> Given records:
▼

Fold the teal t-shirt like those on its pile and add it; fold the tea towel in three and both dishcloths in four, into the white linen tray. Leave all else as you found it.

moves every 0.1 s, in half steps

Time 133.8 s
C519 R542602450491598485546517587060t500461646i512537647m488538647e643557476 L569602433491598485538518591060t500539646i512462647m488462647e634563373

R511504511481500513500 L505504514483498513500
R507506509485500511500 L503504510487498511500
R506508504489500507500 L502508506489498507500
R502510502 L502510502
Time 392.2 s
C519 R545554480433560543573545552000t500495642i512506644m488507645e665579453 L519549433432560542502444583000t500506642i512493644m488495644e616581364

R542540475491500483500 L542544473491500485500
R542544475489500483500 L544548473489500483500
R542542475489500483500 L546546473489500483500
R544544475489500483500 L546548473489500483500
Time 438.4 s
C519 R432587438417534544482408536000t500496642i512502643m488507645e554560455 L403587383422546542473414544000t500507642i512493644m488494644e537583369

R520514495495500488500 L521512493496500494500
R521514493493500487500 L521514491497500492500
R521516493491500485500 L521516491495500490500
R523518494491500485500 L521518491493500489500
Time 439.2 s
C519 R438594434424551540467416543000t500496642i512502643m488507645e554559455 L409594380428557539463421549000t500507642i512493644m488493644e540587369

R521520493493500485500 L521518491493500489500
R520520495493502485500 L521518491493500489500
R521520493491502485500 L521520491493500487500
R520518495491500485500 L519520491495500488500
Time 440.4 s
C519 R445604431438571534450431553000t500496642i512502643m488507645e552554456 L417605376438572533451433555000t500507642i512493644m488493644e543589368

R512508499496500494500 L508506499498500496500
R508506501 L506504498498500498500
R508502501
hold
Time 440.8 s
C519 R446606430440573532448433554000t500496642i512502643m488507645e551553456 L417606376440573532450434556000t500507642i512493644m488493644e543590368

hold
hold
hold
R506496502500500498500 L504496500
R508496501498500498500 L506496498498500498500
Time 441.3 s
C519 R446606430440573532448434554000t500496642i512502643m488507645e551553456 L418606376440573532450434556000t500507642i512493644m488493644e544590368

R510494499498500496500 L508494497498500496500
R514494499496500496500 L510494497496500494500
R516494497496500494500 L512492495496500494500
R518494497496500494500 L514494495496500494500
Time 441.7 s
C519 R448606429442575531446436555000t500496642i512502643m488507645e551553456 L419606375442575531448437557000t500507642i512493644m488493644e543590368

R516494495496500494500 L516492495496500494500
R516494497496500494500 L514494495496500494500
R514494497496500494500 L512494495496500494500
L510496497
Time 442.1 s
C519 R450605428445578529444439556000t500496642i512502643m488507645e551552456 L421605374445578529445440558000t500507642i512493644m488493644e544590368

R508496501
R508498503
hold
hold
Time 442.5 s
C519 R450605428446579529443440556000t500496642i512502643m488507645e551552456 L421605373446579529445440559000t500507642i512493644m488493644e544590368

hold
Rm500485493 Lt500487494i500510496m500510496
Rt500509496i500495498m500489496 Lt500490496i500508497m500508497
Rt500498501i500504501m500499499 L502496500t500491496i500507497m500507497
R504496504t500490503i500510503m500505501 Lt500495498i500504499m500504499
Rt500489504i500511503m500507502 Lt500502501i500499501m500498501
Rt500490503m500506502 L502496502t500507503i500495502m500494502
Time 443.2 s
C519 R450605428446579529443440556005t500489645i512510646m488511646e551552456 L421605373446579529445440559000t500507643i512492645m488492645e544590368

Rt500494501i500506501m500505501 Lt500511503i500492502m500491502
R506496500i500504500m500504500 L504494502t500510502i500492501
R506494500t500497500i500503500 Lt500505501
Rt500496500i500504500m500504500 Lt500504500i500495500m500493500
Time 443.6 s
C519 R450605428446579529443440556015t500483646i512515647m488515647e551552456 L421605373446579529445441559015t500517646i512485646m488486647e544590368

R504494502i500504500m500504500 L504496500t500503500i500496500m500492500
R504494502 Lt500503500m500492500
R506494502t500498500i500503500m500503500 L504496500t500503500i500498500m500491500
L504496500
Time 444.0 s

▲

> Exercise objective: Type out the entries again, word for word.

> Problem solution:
Fold the teal t-shirt like those on its pile and add it; fold the tea towel in three and both dishcloths in four, into the white linen tray. Leave all else as you found it.

moves every 0.1 s, in half steps

Time 133.8 s
C519 R542602450491598485546517587060t500461646i512537647m488538647e643557476 L569602433491598485538518591060t500539646i512462647m488462647e634563373

R511504511481500513500 L505504514483498513500
R507506509485500511500 L503504510487498511500
R506508504489500507500 L502508506489498507500
R502510502 L502510502
Time 392.2 s
C519 R545554480433560543573545552000t500495642i512506644m488507645e665579453 L519549433432560542502444583000t500506642i512493644m488495644e616581364

R542540475491500483500 L542544473491500485500
R542544475489500483500 L544548473489500483500
R542542475489500483500 L546546473489500483500
R544544475489500483500 L546548473489500483500
Time 438.4 s
C519 R432587438417534544482408536000t500496642i512502643m488507645e554560455 L403587383422546542473414544000t500507642i512493644m488494644e537583369

R520514495495500488500 L521512493496500494500
R521514493493500487500 L521514491497500492500
R521516493491500485500 L521516491495500490500
R523518494491500485500 L521518491493500489500
Time 439.2 s
C519 R438594434424551540467416543000t500496642i512502643m488507645e554559455 L409594380428557539463421549000t500507642i512493644m488493644e540587369

R521520493493500485500 L521518491493500489500
R520520495493502485500 L521518491493500489500
R521520493491502485500 L521520491493500487500
R520518495491500485500 L519520491495500488500
Time 440.4 s
C519 R445604431438571534450431553000t500496642i512502643m488507645e552554456 L417605376438572533451433555000t500507642i512493644m488493644e543589368

R512508499496500494500 L508506499498500496500
R508506501 L506504498498500498500
R508502501
hold
Time 440.8 s
C519 R446606430440573532448433554000t500496642i512502643m488507645e551553456 L417606376440573532450434556000t500507642i512493644m488493644e543590368

hold
hold
hold
R506496502500500498500 L504496500
R508496501498500498500 L506496498498500498500
Time 441.3 s
C519 R446606430440573532448434554000t500496642i512502643m488507645e551553456 L418606376440573532450434556000t500507642i512493644m488493644e544590368

R510494499498500496500 L508494497498500496500
R514494499496500496500 L510494497496500494500
R516494497496500494500 L512492495496500494500
R518494497496500494500 L514494495496500494500
Time 441.7 s
C519 R448606429442575531446436555000t500496642i512502643m488507645e551553456 L419606375442575531448437557000t500507642i512493644m488493644e543590368

R516494495496500494500 L516492495496500494500
R516494497496500494500 L514494495496500494500
R514494497496500494500 L512494495496500494500
L510496497
Time 442.1 s
C519 R450605428445578529444439556000t500496642i512502643m488507645e551552456 L421605374445578529445440558000t500507642i512493644m488493644e544590368

R508496501
R508498503
hold
hold
Time 442.5 s
C519 R450605428446579529443440556000t500496642i512502643m488507645e551552456 L421605373446579529445440559000t500507642i512493644m488493644e544590368

hold
Rm500485493 Lt500487494i500510496m500510496
Rt500509496i500495498m500489496 Lt500490496i500508497m500508497
Rt500498501i500504501m500499499 L502496500t500491496i500507497m500507497
R504496504t500490503i500510503m500505501 Lt500495498i500504499m500504499
Rt500489504i500511503m500507502 Lt500502501i500499501m500498501
Rt500490503m500506502 L502496502t500507503i500495502m500494502
Time 443.2 s
C519 R450605428446579529443440556005t500489645i512510646m488511646e551552456 L421605373446579529445440559000t500507643i512492645m488492645e544590368

Rt500494501i500506501m500505501 Lt500511503i500492502m500491502
R506496500i500504500m500504500 L504494502t500510502i500492501
R506494500t500497500i500503500 Lt500505501
Rt500496500i500504500m500504500 Lt500504500i500495500m500493500
Time 443.6 s
C519 R450605428446579529443440556015t500483646i512515647m488515647e551552456 L421605373446579529445441559015t500517646i512485646m488486647e544590368

R504494502i500504500m500504500 L504496500t500503500i500496500m500492500
R504494502 Lt500503500m500492500
R506494502t500498500i500503500m500503500 L504496500t500503500i500498500m500491500
L504496500
Time 444.0 s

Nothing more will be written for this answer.